Name: _________________________ Class: _________________________ Date: _________________________ Score: ______ / 40

Duration: 45 minutes Total Marks: 40

Instructions:

Answer ALL questions in the spaces provided.
Show all working clearly; marks are awarded for method.
Use appropriate units and significant figures throughout.
A Periodic Table and Data Booklet may be used.
[Ar values: H = 1.0, C = 12.0, N = 14.0, O = 16.0, Na = 23.0, S = 32.1, Cl = 35.5, Ca = 40.1, Fe = 55.8, Cu = 63.5]

Section A: Short Answer and Basic Calculations (10 marks)

Answer all questions in this section.

1. Define the term mole. [1]

2. Calculate the relative molecular mass, Mr, of ammonium sulfate, (NH₄)₂SO₄. [1]

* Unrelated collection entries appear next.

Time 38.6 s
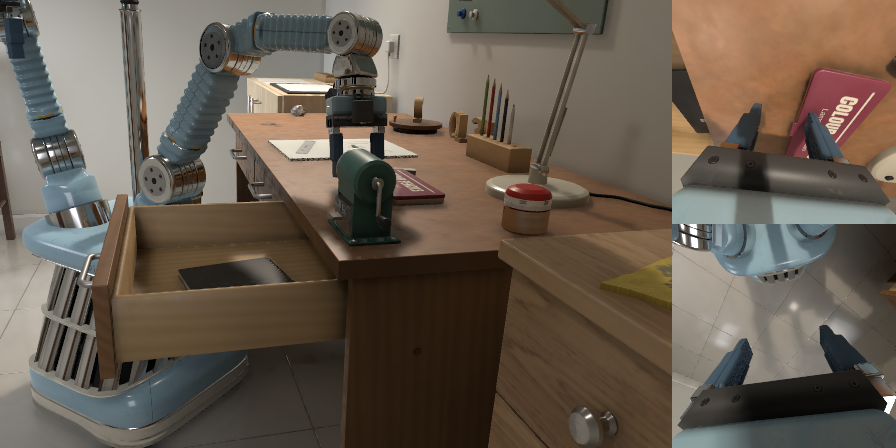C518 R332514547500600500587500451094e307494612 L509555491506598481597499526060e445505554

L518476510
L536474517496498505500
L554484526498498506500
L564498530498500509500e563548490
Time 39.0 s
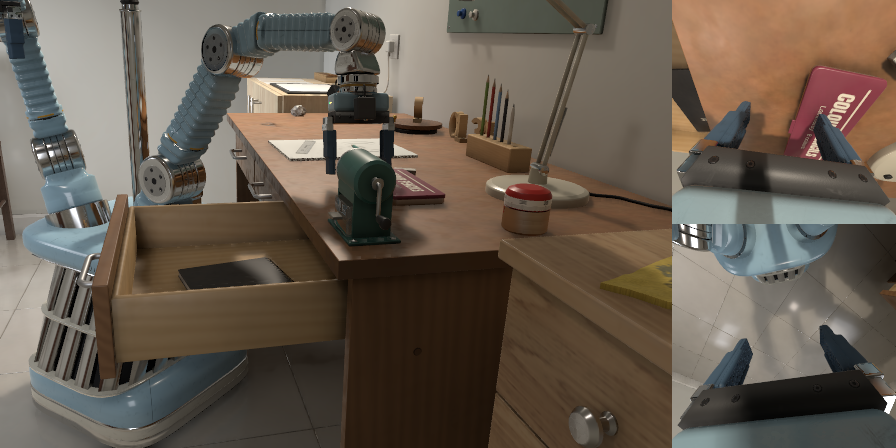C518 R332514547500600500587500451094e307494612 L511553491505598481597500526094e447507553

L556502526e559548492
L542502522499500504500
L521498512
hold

3. Calculate the number of moles of sodium hydroxide, NaOH, present in 8.00 g of the solid. [1]

4. Calculate the mass of carbon dioxide, CO₂, produced when 0.500 mol of propane, C₃H₈, undergoes complete combustion. C₃H₈ + 5O₂ → 3CO₂ + 4H₂O [2]

5. A sample of hydrated copper(II) sulfate, CuSO₄·xH₂O, has a mass of 4.99 g. After heating to constant mass, the anhydrous CuSO₄ has a mass of 3.19 g. Calculate the value of x. [3]

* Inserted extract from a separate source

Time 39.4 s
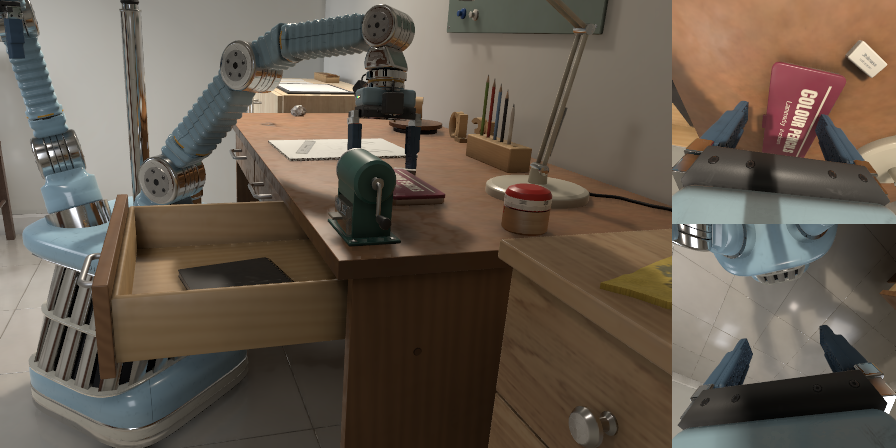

Section B: Stoichiometric Calculations (10 marks)

Answer all questions in this section.

6. Calculate the volume occupied by 0.250 mol of nitrogen gas, N₂, at room temperature and pressure (RTP). [Molar volume at RTP = 24.0 dm³ mol⁻¹] [1]

7. Calculate the concentration, in mol dm⁻³, of a solution prepared by dissolving 5.85 g of sodium chloride, NaCl, in water and making up to 250 cm³. [1]

8. 2.70 g of aluminium reacts completely with excess dilute hydrochloric acid according to the equation: 2Al(s) + 6HCl(aq) → 2AlCl₃(aq) + 3H₂(g)

(a) Calculate the amount, in moles, of aluminium used. [1]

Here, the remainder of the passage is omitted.